I say the ride of your life because I can't think of anywhere where you can ride through scenery as fantastic. Funyakking offers you a total wilderness experience that is richly gratifying.
The Queenstown area is well-known for the adventure possibilities it offers. Funyakking could be termed a soft adventure. The adrenalin buzz is much less dramatic than, say, bungi-jumping. Anyone can take part without special fitness or previous experience.
Ten years ago a Frenchman living in New Zealand bought two funyaks, hoping that there would be an adventurer or two willing to pay for a ride through the country he adored. Now an average of 40 people a day funyak down the Dart, seven days a week, and the business has been sold to Shotover Jet, a Queenstown tourism company.
Eric Billoud, the aforementioned Frenchman, with 20 years of canoe guide and instructor experience, was our guide for the day when we went funyakking.
We drove to Glenorchy from our Queenstown base but you can start the funyak day by catching a company bus from Queenstown. If you think, as you drive along, that the 45-minute ride along the Lake Wakatipu shore is fantastic, breathe deeply.
There is fantastic-plus to come.
At Glenorchy, a small town dwarfed by high mountains and with postcard views at every turn, the funyak guides got our gear organised. As well as supplying a wetsuit, footwear, polar fleeces, shower jackets and lifejackets, they gave us dry bags for cameras. We were even given lengths of string to ensure we didn't lose our sunglasses in the water. All we'd had to bring was a spare set of underwear - alternatively a bathing suit - a hat, sun cream, and insect repellent. We forgot the last and wished we hadn't.

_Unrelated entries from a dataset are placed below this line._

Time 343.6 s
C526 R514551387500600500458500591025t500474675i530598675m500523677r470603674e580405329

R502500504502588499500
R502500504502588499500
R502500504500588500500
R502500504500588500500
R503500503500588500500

Then it was all aboard the jet boats that ferried us up-river for the next thrilling 75 minutes. As we sped into this world heritage park along the channels of the braided Dart River, the mountains were still wearing snow cloaks, the sky was blue except for feathers of cloud, and, most wondrous of all, there was nothing marring the landscape - no signs, no buildings, no roadways, no rubbish, just pristine wilderness.
In sight of the mountain peaks where some of the filming of Vertical Limit took place, we climbed ashore to make the transfer to the funyaks. Guides, one to every nine canoeists, unrolled the red bundles that had travelled up with us and pumped them up into Canadian-style canoes.

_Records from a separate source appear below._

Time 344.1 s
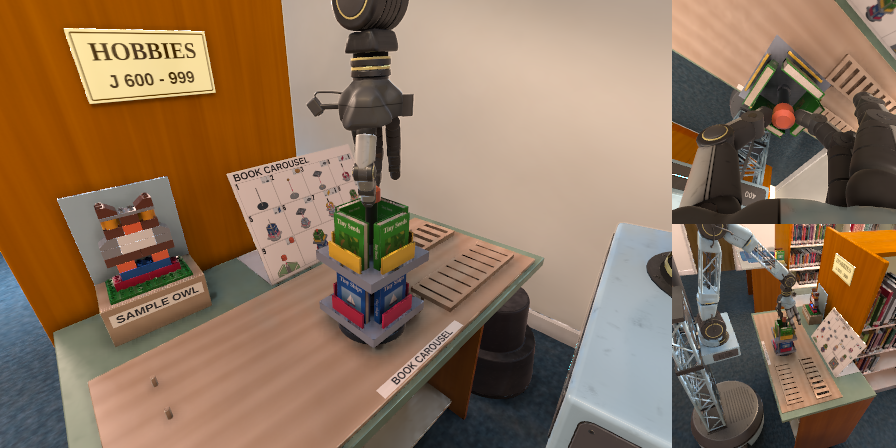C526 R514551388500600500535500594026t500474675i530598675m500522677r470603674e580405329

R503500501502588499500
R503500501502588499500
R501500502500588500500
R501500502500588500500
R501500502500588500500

Then they gave us quick but efficient lessons on technique, and a safety briefing.
A funyak is not the most manoeuvrable of water vessels but its width makes it stable. It's rare for anyone to fall out.
There was the odd altercation in our canoe as the bridge (husband) and the crew (me) differed about technique. However, it didn't matter if we nosed into the bank instead of continuing downstream. The current did a lot of the work, and our guide, a patient man when you consider that he was once the whitewater kayak champion of France, was adept at leaping from his boat to redirect ours if we were wildly off course.
With no whitewater and few rocks, it was possible to drift and enjoy the dramatic glaciers and Jurassic-like forests.
An hour later, a leisurely lunch was provided at the mouth of a rain-fed tributary to the Dart.
Everyone had time to paddle into the narrow Rockburn Chasm, a spectacular example of how water, over the ages, can create a canyon where once there was solid rock. Children swam, rodless fisherman boggled at trout weaving through clear blue pools, overseas tourists and New Zealanders exchanged snippets of life stories.
Then it was back aboard the funyaks for the two-hour drift and paddle through more of the glorious wilderness country to the spot known as Paradise.
"Look back," Eric said, a passion for his chosen place showing in his face."No wonder this place was named Paradise."
We drank in the view of mountains and forest, of river and sky, depositing it in the memory bank to draw out on other days less ecstatic.
I've never been on a day's adventure with guides who were so patient, enthusiastic and friendly, where the day offered such thrilling variety, and where surroundings were so unforgettable.
I knew that next day I was going to have a sore muscle or two after some over-enthusiastic paddling.
But if you get the chance, go on a funyak trip down the Dart. You'll love it. Don't forget your insect repellent, because even in Paradise there are sandflies.
GETTING THERE: The Funyaks bus will pick you up from wherever you are staying. If you are staying at Glenorchy or wish to drive yourself (45 mins from Queenstown), join up with the Funyaks guides at the Dart River Safari building.
TAKE: Swimsuit, sunglasses, sunscreen, insect repellent, camera or video.